The method was also extended to heteroaryl halides, further demonstrating that certain substrates provide superior results employing one method over the other. For example, both the isoxazole- and benzoxazole-substituted phenyltrifluoroborates are obtained in superior yield when BBA is used as the borylating source (Table 2, entries 4 and 7).¹⁵ However, (Me₂N)₂BB(NMe₂)₂ can be utilized to afford 3-thienyltrifluoroborate, a material that could not be accessed in the previously developed BBA method. With respect to the indoles synthesized, the use of a Boc protecting group provides significantly higher yields than when it is not used (Table 2, entries 5 and 6), with (Me₂N)₂BB(NMe₂)₂ providing good to excellent results for both. Most noteworthy when comparing methods is the significant difference in catalyst load when borylating heteroaryl compounds (Table 2, entries 3 and 5). When using BBA, 5 mol % palladium was required.¹⁵ With (Me₂N)₂BB(NMe₂)₂, a 10-fold decrease in catalyst loading could be achieved (0.5 mol %).

Table 2.

Trifluoroborate Synthesis from Heteroaryl Chlorides and Bromides

entry	X	product	time (h)	% isolated Yield
1	Cl		6	45
2	Cl		5	5
3	Cl		11	58, 47a
4	Br		5.5	37, 85a
5	Br		4.5	96, 93a
6	Br		6	70
7	Cl		5	36, 81a
8	Br		5	64, 68a

General conditions: 0.5 mol % of 1, 1.0 mol % of 2, 3.0 equiv of KOAc, 3.0 equiv of B₂(NMe₂)₄, MeOH (0.2 M), 60 °C for time indicated.

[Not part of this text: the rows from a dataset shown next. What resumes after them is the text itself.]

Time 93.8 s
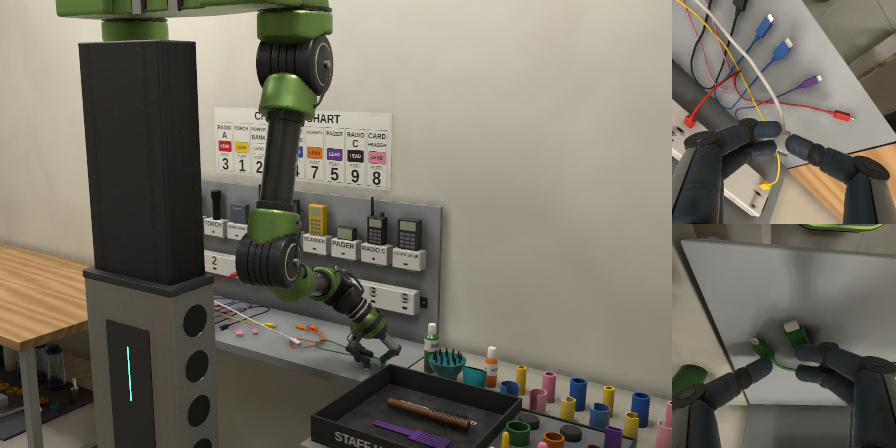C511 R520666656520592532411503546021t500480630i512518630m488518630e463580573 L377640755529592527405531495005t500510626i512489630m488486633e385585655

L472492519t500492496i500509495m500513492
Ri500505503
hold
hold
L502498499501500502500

^aYield from previous method with B₂(OH)₄ as boron source (ref 15).

Finally, we explored the scope of electrophilic partners that could be utilized in the reaction, using 4-substituted anisoles for direct comparison. The bromo, chloro, and triflate-substituted anisole all performed well with either borylation method. Iodides, however, provide the best results with BBA as the borylating agent.

In summary, the first palladium-catalyzed direct borylation of aryl and heteroaryl halides utilizing (Me₂N)₂BB(NMe₂)₂ as a general borylating agent has been demonstrated. The method tolerates a wide range of functional groups, providing the corresponding trifluoroborates in good to excellent yields.

As (Me₂N)₂BB(NMe₂)₂ is the common precursor to both BBA and B₂Pin₂, the novel method represents an even more atom economical and efficient approach to previously reported methods utilizing BBA or other derivatives. However, the methods are complementary, and in some cases superior results can be obtained when one borylating agent [BBA or (Me₂N)₂BB(NMe₂)₂] is used instead of the other. Also, because BBA is a solid and (Me₂N)₂BB(NMe₂)₂ is a liquid, there is now a choice of dosing if desired. All reagents in the method are easily handled outside of a glovebox, and degassed MeOH is used. Low catalyst loads, low temperatures, and high solvent concentrations provide an efficient and easy to use method for borylation.

Table 3.

Scope of Electrophiles in the Borylation Reaction with (Me₂N)₂BB(NMe₂)₂

entry	X	time	% isolated yield
1	Cl	5	94, 93a
2	Br	5	87, 94a
3	I	9	51, 73a
4	OTf	6.5	98, 99a

General conditions: 0.5 mol % of 1, 1.0 mol % of 2, 3.0 equiv of KOAc, 3.0 equiv of B₂(NMe₂)₄, MeOH (0.2 M), 60 °C for time indicated.

^aYield from previous method with B₂(OH)₄ as boron source (ref 15).